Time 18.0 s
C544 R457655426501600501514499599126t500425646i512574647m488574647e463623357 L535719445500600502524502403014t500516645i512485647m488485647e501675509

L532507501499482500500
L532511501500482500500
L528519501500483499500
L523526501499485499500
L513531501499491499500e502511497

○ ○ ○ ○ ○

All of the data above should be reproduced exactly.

Time 18.0 s
C544 R457655426501600501514499599126t500425646i512574647m488574647e463623357 L535719445500600502524502403014t500516645i512485647m488485647e501675509

L532507501499482500500
L532511501500482500500
L528519501500483499500
L523526501499485499500
L513531501499491499500e502511497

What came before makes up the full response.